By MIKE READLING, Times Staff Writer

© St. Petersburg Times, published July 7, 2002


DAYTONA BEACH -- As it came around for the final lap, the field -- or what remained of it -- was greeted by a shower of trash coming from the stands in Turn 2.

DAYTONA BEACH -- As it came around for the final lap, the field -- or what remained of it -- was greeted by a shower of trash coming from the stands in Turn 2.

Apparently unhappy with NASCAR's decision not to red flag the race after a three-car accident with three laps to go, fans threw beer cans, programs and the seat cushions they received as part of a ticket promotion. The debris covered the exit of Turn 2 and brought back memories of a NASCAR of long ago.

"I think it's pretty pitiful," Kyle Petty said. "Pay your money, come watch a sporting event. You're a spectator, not a participant. Once they start throwing stuff on the racetrack then they become a participant and they create a danger for drivers and for safety workers. I understand their anger because of the inconsistencies of stopping some races and not others, but it's not my fault. Don't throw stuff at me."

Petty remembers watching his father, Richard Petty, battle Bobby Allison while enduring the same kind of dangers.

"When the King and Bobby used to race back in the 70s and 80s it was nothing to catch a beer can through the windshield. And they were glass," Petty said. "But it's been 30 years. I thought we outgrew that."

JUST A MATTER OF TIME: The big wreck that has become a trademark of restrictor-plate races surfaced again. This time it came on Lap 136 and involved 14 cars.

"It's restrictor-plate racing," Mark Martin said. "The fans love it. Restrictor-plate races are miserable, they really are."

I'D RATHER WALK: Dale Jarrett waited and waited and waited for an ambulance or track worker or somebody to pick him up after his wreck. Finally, he was fed up and started walking back to the garage.

When an ambulance pulled up after he was halfway back to pit road, Jarrett declined the ride.

"I told him it was a good thing I wasn't hurt," Jarrett said. "If they can't get there sooner than that then the hell with them."

NOW, WAS THAT NECESSARY?: In a planned move, NASCAR threw a caution flag on Lap 26 to give teams a chance to fine-tune their cars because they were unable to practice with race setups because of heavy rain Friday.

That flag came despite the fact there were three cautions in the first 18 laps with all the drivers pitting at least once.

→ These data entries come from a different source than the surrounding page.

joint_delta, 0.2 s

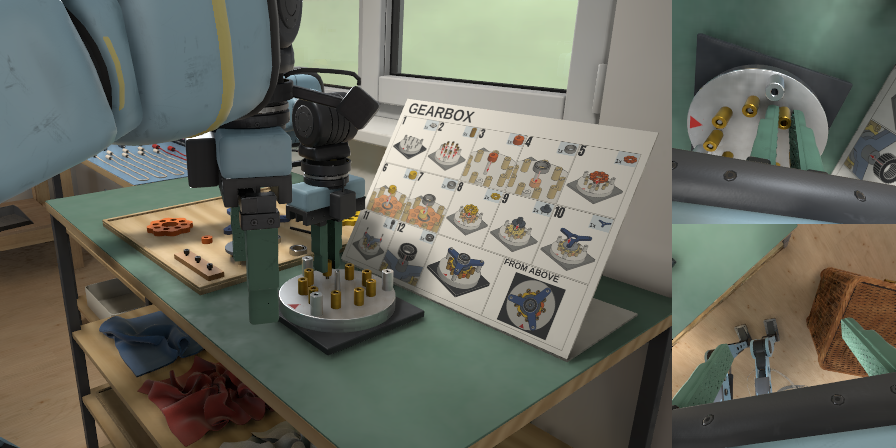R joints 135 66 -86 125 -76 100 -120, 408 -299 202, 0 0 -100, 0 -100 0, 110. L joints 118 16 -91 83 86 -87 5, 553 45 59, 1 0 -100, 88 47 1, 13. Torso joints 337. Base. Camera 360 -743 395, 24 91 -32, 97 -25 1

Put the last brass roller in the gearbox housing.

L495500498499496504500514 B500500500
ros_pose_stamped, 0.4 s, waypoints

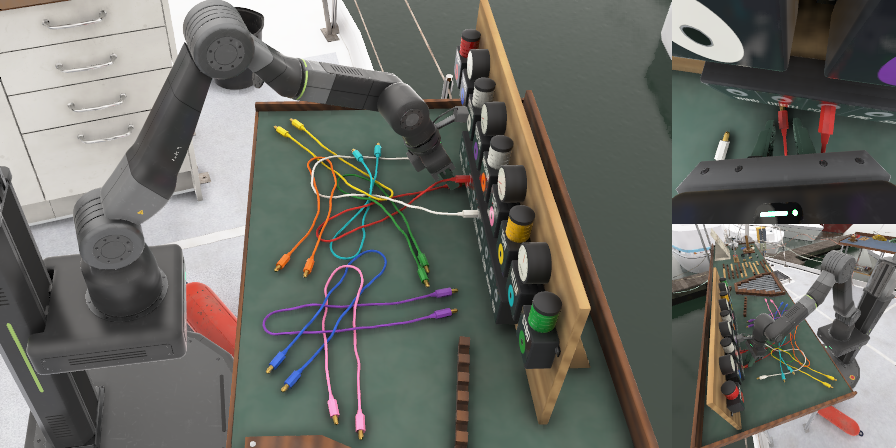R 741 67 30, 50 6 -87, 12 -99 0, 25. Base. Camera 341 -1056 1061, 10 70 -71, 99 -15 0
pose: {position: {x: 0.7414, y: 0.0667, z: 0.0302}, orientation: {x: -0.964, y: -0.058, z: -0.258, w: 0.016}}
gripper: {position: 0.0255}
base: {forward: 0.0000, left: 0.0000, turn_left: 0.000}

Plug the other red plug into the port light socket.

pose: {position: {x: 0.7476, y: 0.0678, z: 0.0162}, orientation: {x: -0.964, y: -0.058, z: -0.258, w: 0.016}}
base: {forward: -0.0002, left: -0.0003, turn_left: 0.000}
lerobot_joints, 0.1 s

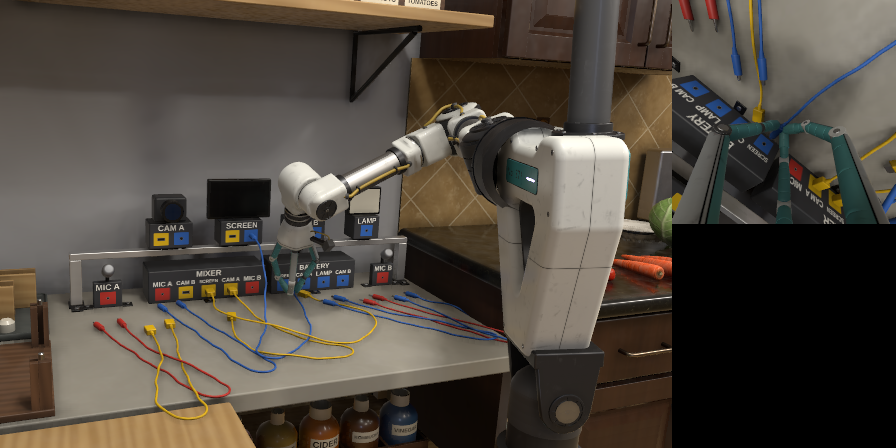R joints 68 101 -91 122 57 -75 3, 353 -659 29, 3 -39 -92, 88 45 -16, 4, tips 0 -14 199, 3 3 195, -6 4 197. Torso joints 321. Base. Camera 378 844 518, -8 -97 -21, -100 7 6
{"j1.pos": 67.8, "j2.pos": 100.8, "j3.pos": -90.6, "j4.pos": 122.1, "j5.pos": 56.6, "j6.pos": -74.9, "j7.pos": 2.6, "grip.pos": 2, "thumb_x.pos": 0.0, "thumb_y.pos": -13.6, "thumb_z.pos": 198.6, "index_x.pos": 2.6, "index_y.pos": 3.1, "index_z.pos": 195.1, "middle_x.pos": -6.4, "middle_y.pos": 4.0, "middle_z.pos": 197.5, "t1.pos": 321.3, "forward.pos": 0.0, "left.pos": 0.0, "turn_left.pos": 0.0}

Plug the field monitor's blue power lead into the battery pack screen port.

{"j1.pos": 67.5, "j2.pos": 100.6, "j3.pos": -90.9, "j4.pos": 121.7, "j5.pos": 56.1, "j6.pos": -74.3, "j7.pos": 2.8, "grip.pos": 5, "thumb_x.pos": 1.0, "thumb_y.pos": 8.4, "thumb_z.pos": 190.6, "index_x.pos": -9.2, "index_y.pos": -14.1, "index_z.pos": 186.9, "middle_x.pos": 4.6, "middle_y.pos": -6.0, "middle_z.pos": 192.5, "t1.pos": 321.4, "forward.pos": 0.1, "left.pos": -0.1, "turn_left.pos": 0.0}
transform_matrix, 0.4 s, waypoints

THAT'S NOT NICE: The fact Kurt Busch was assessed a one-lap penalty for passing under the second caution flag was bad enough. The fact that everybody at the track has a scanner and can hear drivers' communications was even worse.

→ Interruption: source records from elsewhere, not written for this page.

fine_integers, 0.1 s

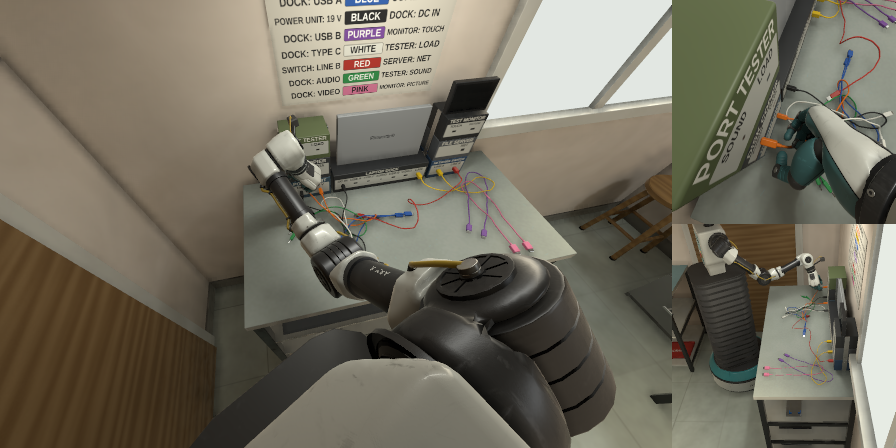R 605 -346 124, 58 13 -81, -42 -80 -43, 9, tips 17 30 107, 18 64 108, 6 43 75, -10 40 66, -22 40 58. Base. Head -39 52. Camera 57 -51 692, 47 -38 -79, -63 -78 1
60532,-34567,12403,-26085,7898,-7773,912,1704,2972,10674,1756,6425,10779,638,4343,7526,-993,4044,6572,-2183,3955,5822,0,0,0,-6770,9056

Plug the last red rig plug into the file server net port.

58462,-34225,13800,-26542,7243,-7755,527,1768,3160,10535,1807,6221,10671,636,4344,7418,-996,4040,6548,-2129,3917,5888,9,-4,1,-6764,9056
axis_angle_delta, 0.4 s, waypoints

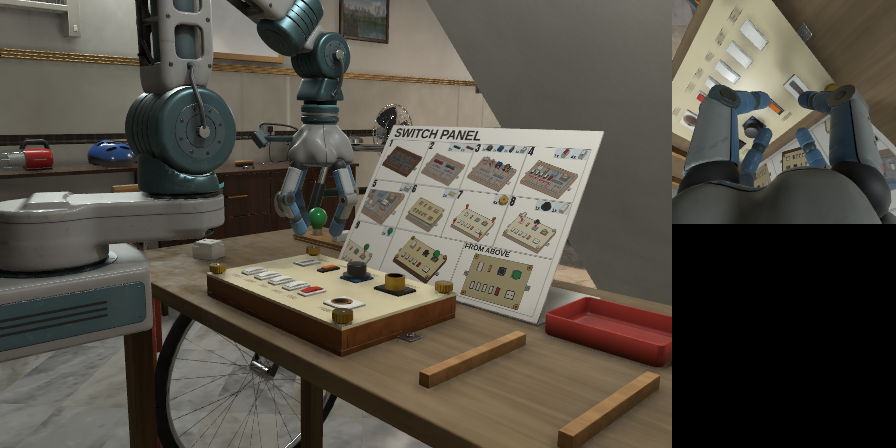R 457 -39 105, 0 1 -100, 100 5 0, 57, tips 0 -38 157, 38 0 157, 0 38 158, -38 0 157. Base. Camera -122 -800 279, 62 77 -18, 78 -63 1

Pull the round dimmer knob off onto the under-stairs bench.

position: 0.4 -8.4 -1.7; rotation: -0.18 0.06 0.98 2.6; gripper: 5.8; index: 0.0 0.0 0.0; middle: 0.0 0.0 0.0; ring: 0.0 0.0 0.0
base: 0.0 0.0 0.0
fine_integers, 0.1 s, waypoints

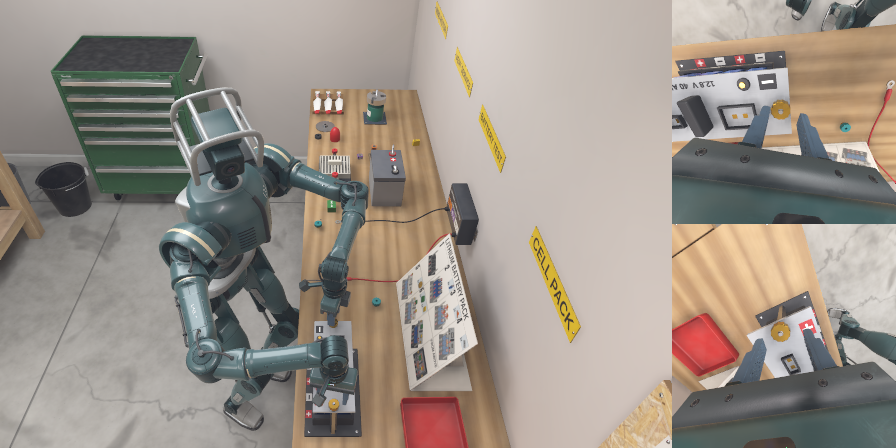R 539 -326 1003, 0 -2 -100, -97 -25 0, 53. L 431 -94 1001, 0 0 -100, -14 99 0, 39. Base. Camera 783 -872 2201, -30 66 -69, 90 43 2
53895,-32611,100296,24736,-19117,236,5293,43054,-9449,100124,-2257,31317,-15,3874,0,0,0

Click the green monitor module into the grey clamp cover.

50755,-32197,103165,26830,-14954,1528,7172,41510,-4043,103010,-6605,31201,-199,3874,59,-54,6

After Busch displayed what NASCAR described as unsportsmanlike conduct over his radio, he was brought back in and stopped in his pit. Total penalty: four laps.

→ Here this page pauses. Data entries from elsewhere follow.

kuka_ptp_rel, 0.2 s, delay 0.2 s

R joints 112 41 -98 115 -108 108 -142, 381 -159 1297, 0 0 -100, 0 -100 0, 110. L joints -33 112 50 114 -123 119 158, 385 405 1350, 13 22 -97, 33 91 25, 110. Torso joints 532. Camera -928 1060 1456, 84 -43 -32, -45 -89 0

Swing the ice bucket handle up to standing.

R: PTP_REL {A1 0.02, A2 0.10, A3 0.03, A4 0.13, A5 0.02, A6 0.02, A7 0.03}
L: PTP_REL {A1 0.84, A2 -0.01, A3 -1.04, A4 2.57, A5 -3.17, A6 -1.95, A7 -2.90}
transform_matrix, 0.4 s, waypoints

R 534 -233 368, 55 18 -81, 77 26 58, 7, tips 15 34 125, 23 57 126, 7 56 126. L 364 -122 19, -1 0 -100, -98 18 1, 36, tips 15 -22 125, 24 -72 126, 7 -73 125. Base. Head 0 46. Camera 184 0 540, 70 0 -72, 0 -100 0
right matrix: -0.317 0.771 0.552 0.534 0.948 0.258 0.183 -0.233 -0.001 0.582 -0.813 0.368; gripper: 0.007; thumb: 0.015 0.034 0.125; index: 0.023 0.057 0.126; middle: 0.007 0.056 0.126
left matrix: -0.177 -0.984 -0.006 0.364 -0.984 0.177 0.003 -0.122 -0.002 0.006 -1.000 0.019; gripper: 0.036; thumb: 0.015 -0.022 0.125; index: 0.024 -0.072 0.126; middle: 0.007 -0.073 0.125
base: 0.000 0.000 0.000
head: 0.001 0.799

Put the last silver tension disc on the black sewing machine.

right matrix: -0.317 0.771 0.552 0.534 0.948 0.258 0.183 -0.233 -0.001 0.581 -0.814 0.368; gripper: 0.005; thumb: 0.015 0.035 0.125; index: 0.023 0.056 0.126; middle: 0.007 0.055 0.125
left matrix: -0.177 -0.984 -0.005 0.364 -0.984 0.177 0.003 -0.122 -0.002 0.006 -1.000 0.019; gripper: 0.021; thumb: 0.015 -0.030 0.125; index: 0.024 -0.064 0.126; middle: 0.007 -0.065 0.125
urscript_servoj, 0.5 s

He finished 31st, seven laps down.

INJURY REPORT: Johnny Benson fractured two ribs during a crash in Turn 1. He was taken to Halifax Regional Medical Center for further evaluation. ... William Curwood, rear tire changer for Todd Bodine, had his right knee and lower leg X-rayed after an incident in the pits. ... Brett Bodine suffered a bruised chest. ... Joe Nemechek suffered a bruised left foot.